Twiga Meals, certainly one of Kenya’s most funded e-commerce startups, is quickly suspending its Nairobi operations for 2 months as a part of what the corporate calls “the ultimate stage” of its ongoing enterprise overhaul.
The transfer follows months of inside restructuring, acquisitions, and layoffs to chop prices and shift to a leaner, extra data-driven distribution technique. In an announcement on Thursday, Twiga mentioned the operational break will enable it to relocate from its present distribution hub at Tatu Metropolis in Kiambu County—the place it has been negotiating a brand new lease with the owner—to a extra strategically positioned facility nearer to Nairobi.

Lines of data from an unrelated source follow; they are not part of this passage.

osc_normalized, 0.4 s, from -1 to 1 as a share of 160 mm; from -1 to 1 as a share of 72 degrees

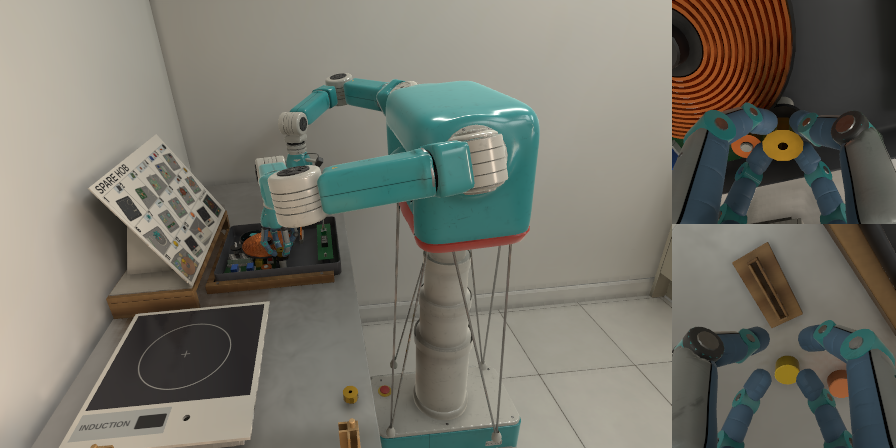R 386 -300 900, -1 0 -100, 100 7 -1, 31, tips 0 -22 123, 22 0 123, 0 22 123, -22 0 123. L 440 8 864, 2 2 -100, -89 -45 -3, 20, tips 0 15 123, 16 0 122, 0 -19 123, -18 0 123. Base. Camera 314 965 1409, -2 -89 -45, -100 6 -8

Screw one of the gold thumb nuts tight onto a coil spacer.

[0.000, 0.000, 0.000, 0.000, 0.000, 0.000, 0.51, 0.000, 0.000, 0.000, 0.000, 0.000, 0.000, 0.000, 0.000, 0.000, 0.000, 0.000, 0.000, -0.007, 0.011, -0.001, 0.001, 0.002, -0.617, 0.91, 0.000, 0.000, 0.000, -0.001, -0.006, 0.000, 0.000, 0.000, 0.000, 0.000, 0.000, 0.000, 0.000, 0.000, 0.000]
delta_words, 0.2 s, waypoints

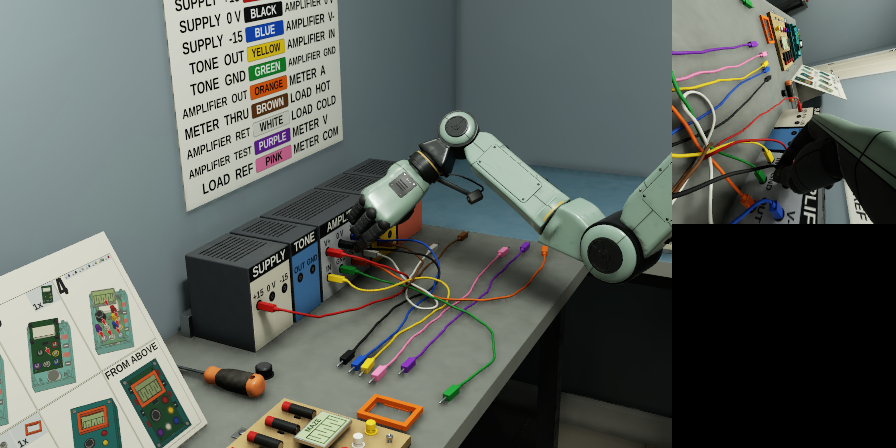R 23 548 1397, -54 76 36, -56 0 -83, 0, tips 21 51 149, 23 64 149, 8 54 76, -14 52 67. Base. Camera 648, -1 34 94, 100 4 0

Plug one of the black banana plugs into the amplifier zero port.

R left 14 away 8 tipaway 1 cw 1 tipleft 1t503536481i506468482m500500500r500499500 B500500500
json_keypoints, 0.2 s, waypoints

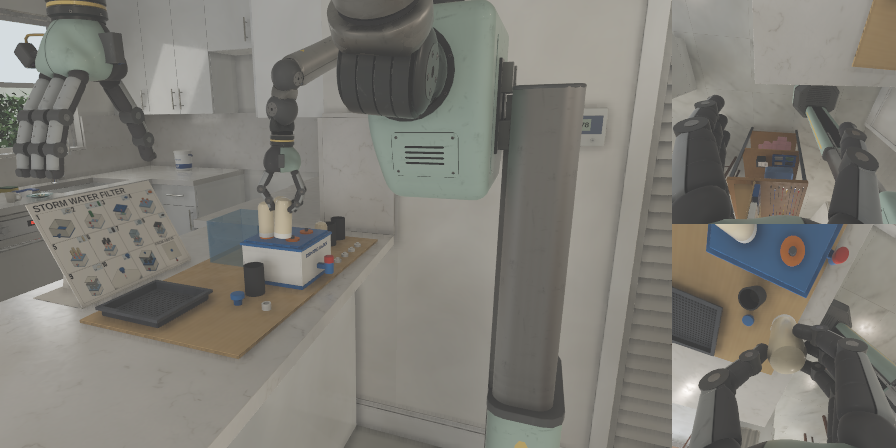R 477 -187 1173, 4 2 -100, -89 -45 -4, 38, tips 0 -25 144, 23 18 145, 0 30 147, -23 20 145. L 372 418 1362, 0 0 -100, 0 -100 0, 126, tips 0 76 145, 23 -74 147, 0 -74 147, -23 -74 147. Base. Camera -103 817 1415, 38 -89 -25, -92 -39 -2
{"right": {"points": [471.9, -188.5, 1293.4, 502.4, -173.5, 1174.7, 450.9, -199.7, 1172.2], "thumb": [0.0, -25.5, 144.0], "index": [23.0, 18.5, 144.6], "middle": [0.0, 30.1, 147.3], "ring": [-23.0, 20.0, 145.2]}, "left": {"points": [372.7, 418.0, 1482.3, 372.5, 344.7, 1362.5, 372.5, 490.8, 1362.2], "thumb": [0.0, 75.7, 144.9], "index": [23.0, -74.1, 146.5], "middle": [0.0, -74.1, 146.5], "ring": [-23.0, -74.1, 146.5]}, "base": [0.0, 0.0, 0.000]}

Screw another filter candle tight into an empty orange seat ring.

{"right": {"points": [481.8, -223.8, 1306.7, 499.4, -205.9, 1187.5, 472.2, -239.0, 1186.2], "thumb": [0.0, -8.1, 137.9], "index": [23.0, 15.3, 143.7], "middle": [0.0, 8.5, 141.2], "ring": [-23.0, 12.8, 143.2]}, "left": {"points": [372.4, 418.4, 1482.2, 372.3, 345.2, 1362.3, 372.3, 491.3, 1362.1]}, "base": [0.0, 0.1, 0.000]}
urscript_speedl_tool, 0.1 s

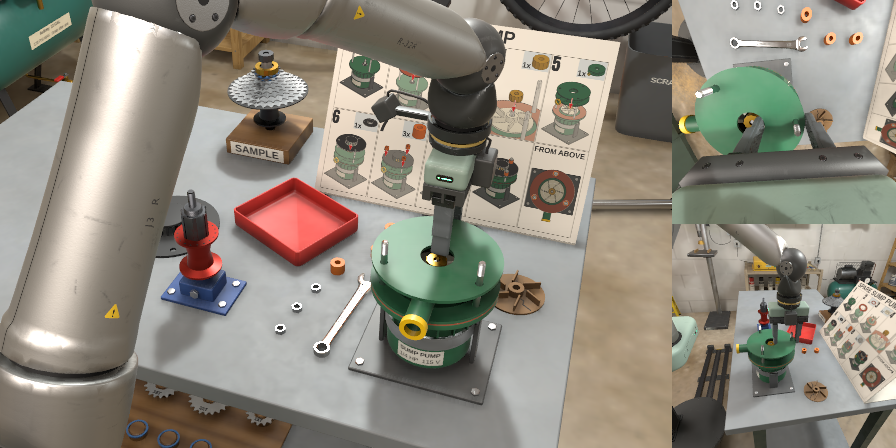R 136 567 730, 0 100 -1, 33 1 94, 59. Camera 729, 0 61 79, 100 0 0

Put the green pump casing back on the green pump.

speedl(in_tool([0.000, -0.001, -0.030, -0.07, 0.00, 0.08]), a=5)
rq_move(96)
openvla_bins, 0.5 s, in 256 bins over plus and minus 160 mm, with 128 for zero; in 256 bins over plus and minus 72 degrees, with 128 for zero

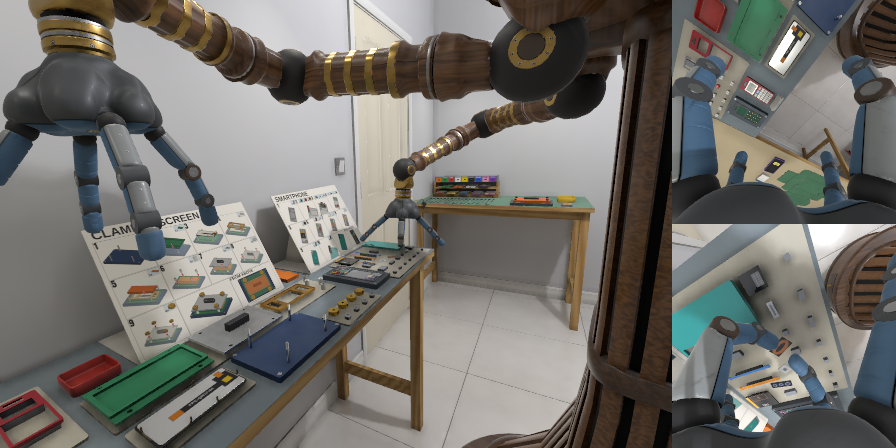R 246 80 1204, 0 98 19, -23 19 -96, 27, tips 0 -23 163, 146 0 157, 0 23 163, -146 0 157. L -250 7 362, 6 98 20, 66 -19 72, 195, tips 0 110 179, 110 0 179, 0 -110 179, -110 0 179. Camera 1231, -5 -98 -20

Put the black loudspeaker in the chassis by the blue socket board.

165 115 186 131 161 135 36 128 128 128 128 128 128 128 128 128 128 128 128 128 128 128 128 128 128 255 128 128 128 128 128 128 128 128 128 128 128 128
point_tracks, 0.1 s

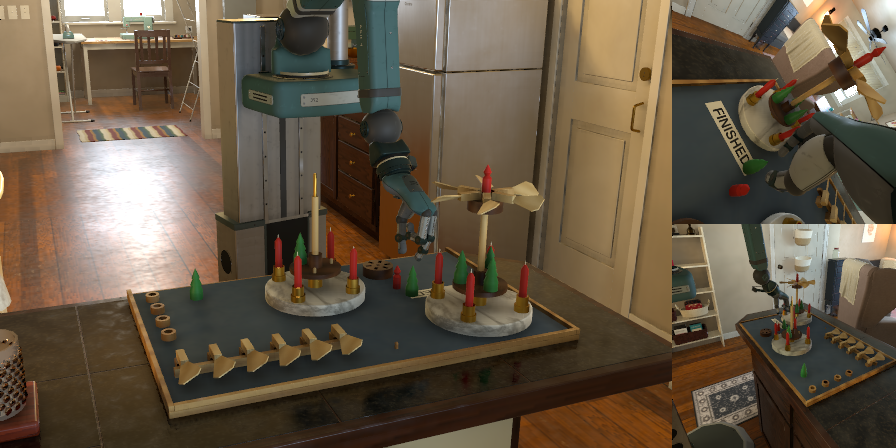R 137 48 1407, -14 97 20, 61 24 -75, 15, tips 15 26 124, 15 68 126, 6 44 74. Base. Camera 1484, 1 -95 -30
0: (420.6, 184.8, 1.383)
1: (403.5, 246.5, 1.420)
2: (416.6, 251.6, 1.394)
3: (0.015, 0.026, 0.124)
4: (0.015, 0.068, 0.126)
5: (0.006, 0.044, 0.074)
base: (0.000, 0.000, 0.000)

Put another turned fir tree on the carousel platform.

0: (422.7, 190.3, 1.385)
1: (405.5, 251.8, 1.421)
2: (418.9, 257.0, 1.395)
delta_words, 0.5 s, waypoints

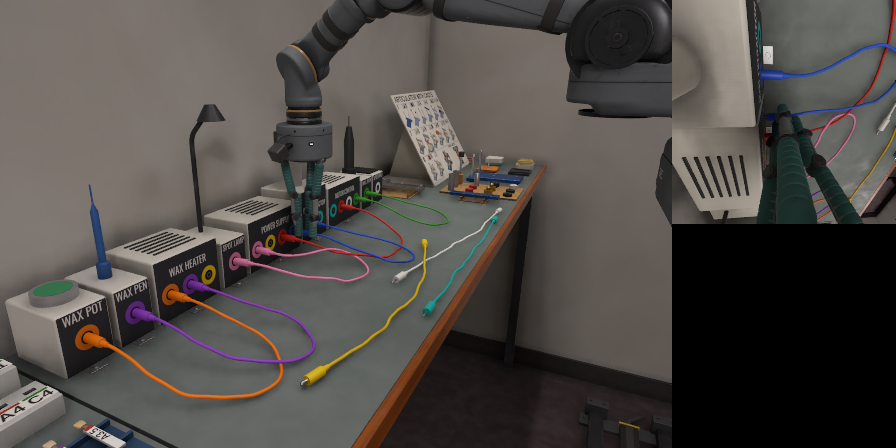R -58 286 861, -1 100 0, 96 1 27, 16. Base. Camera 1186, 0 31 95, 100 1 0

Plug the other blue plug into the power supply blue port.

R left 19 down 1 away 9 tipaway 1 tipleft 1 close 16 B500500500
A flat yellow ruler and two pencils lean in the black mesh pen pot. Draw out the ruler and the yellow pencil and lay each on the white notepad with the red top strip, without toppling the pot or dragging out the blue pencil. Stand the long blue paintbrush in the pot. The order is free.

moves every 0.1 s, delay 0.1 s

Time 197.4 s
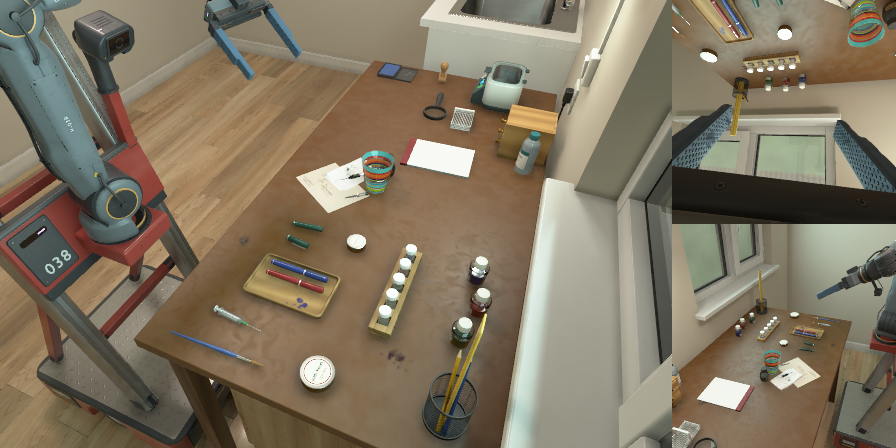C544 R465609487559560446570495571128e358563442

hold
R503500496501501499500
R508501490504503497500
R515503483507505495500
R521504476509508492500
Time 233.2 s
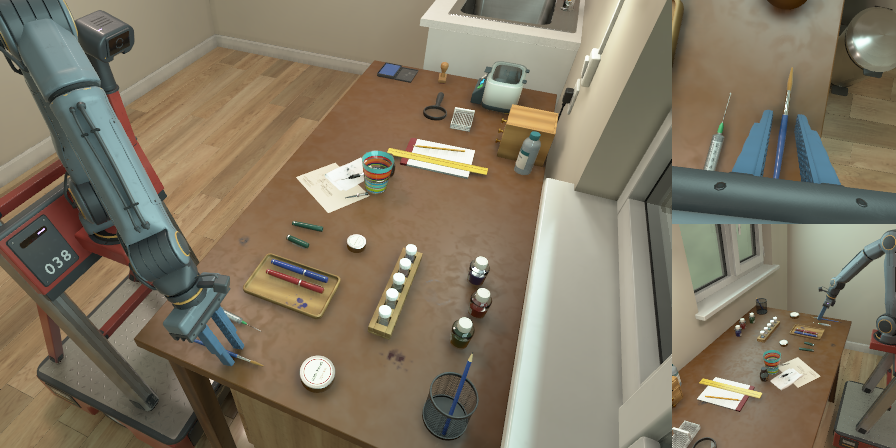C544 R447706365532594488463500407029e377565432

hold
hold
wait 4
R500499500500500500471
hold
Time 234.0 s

Twiga is weighing choices in Baba Dogo, Mombasa Street, and Syokimau, the corporate instructed TechCabal.
Twiga’s pause in its Nairobi operations is the most recent indication of stress from buyers and market realities forcing it to recalibrate its as soon as capital-intensive provide chain mannequin. After buying native distributors Jumra, Sojpar, and Raisons, Twiga now manages eight distribution centres throughout Central, Coast, and Western Kenya, however is avoiding additional infrastructure funding within the capital.
The shift indicators a transfer towards an asset-light method, centered on centralising operations and leveraging know-how to optimise stock, reduce transportation prices, and higher serve small retailers.
Regardless of elevating over $180 million in funding over a number of funding rounds, Twiga’s enterprise mannequin has did not show scalable within the Kenyan market, in keeping with three former staff who spoke with TechCabal. The previous staffers, who requested anonymity to talk freely, mentioned Twiga took too lengthy to desert its capital-heavy method for an asset-light technique centered on tech-enabled matchmaking between farmers, suppliers, and distributors, slightly than proudly owning logistics or stock.
“We had been burning cash making an attempt to do all the pieces, farming, warehousing, and deliveries,” mentioned one of many ex-employees.
The corporate instructed TechCabal on Could 16 that it’s realigning its operational construction resulting from shifting market calls for. Kenya’s B2B meals distribution relies upon closely on a community of regional hubs and last-mile supply to achieve hundreds of small retailers throughout city and rural areas.
Managing this complicated provide chain requires balancing stock, transportation prices, and well timed deliveries, challenges that Twiga promised to handle by centralising key features and utilizing extra data-driven operations. The corporate nonetheless claims it’s dedicated to this purpose, saying higher tech and knowledge will assist enhance effectivity and preserve costs down.
Twiga believed in its authentic mannequin of managing meals distribution from farmers to city retailers, anticipating that full management of the provision chain would ultimately give it a aggressive edge. That conviction, in keeping with two different ex-employees, stored the corporate from making vital strategic changes till 2025.
One particular person with direct data of Twiga’s operations instructed TechCabal that persistent losses stem from mismanagement within the logistics and provide chain departments. These issues have strained efficiency over time, resulting in important job cuts in these areas.
“The provision chain division was mismanaged and price Twiga some huge cash,” the particular person mentioned, with out disclosing how a lot Twiga was burning month-to-month at the moment.
But the repeated layoffs expose the stress between Twiga’s guarantees and its present actuality. Reducing lots of of provide chain roles undercuts its earlier imaginative and prescient of constructing a stronger, tech-powered distribution system and raises questions on how a lot of that work will now depend upon third-party companions slightly than Twiga’s groups.
“The inner reorganisation impacts a sure variety of roles, primarily inside provide chain features,” Twiga mentioned in an announcement to TechCabal.
The assertion confirms the authenticity of the leaked Undertaking Easter doc—which Twiga had not disputed—which confirmed that provide chain roles would undergo essentially the most.
The startup’s final main funding spherical was a $35 million convertible observe in 2023, and insiders say buyers have been pushing for tighter self-discipline on prices and operations. With the Nairobi pause, Twiga hopes that consolidating its infrastructure and enhancing its tech capabilities will present it the soundness it must regain its footing and stay related in Kenya’s retail market.